Except it is a bad question. It’s a bad question because it presupposes that empirical reality is enough to assuage millions’ of women’s fears and insecurities. Seriously, when has empirical reality ever convinced anyone of anything? Facts and figures matter very, very little to most people.
So… what do I want? Just one thing really. I want women not to have to go their entire lives in some cases thinking they are ugly and unlovable.
In order for that to happen, we cannot continue to bombard girls and women with unrealistic images of female beauty. Why do we all accept this fiction if it’s apparently not even what most men want? Why is the perpetuation of this insane fantasy acceptable to us?
Imagine if, say, ads for restaurants showed really gross-looking and unappetizing food.
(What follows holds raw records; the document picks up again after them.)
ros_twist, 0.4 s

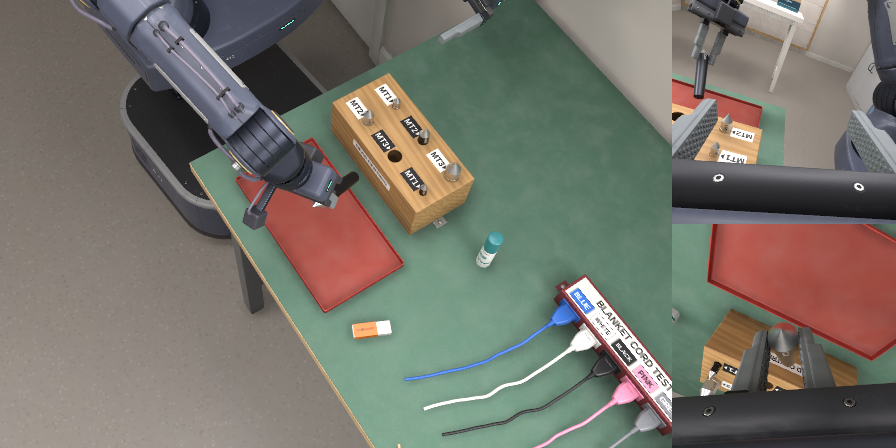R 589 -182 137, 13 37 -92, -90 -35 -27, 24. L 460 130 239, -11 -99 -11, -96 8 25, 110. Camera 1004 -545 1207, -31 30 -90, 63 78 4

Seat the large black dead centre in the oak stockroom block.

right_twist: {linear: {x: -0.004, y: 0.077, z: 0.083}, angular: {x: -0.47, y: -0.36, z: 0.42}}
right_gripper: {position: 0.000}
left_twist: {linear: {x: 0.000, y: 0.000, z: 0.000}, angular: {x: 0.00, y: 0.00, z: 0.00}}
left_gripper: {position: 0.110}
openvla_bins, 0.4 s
Would we all accept it because we knew that when we actually go the restaurant, the food would look great and taste good? What if car ads showed old, beat up, rusty cars but when you get to the dealership you’d see that they were all shiny and new? What if ads for airlines only showed the planes crashing? I realize some of these examples are not extremely apt, but I think you see where I’m going with this. The point is, why do we accept such a gross inversion of reality as it pertains to female beauty; an inversion we would be unlikely to tolerate anywhere else?
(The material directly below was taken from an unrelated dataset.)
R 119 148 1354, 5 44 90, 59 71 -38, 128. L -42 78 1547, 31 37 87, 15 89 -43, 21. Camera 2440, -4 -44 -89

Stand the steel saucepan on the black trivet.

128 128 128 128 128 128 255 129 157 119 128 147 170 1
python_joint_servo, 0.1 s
Think about this for a moment. To draw a parallel, African-Americans, Asians, gay people, people with disabilities and many other groups represent minorities of Americans. And yet there is often a persistent and admirable effort to secure representation for them in TV shows, movies, ads, etc. The reason many people would probably cite is that it would be nice if what we see on TV or in the theater more closely reflected the reality of our day to day lives. There is a social good in that, most people would probably say. Also, they would say, if we see more images of minority groups, we might come to see them as less different, less “other” and perhaps become more tolerant if we are not already.
It all sounds very nice, right? Well, here’s the deal: a realistic portrayal of the female body is no different. It is the reality, but the media images we see rarely reflect it.
I hope you feel just as strongly as I do. If not, read this.
Now it’s your turn. What do you think needs to happen for this sad state of affairs to change? Is it changing already? What can the average person do to help?
I’m sure (or I hope) there are some organizations already doing this work. If you know of any good ones, post their info here.